They all want to see the Los Angeles Dodgers drop an oil industry advertiser.

In a letter made public Tuesday, dozens of people and groups called on the team’s owner, Mark Walter, to end a sponsorship deal with Phillips 66, owner of the 76 gasoline station chain. Previously known as Union 76, the chain’s orange-and-blue logo has been a fixture at Dodger Stadium since the ballpark opened, and currently occupies prime real estate above both scoreboards.

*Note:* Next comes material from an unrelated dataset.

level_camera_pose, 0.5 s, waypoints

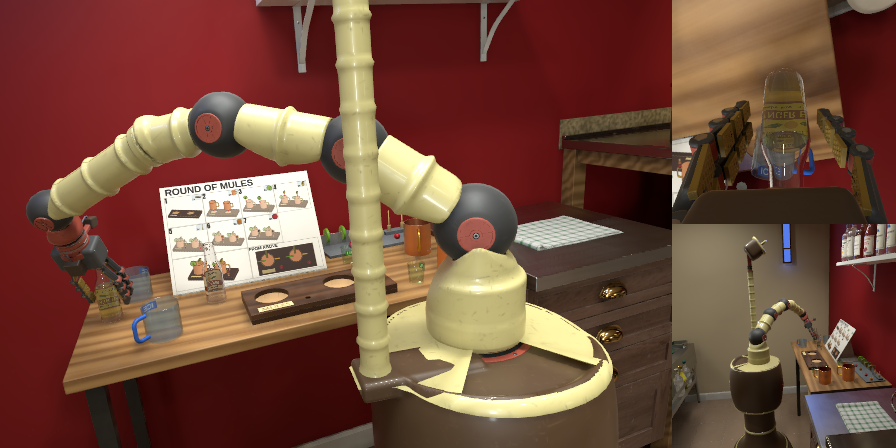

But with Earth recently suffering through 13 straight months of record heat — and with raging megafires, torrential floods, toxic air pollution and other deadly consequences of fossil fuel combustion ravaging people and the planet — some Angelenos believe it’s time for Walter to put their health and safety above the easy profits that come from doing business with Big Oil.

South Central L.A. resident Jordan Howard, who signed the open letter, lives a mile from a Phillips 66 filling station just off the 110 Freeway, where trucks carrying cargo to and from the Los Angeles and Long Beach ports stop to refuel. Phillips 66 also operates a South Bay oil refinery — as does Marathon Petroleum, which advertises its Arco gas stations at Dodger Stadium.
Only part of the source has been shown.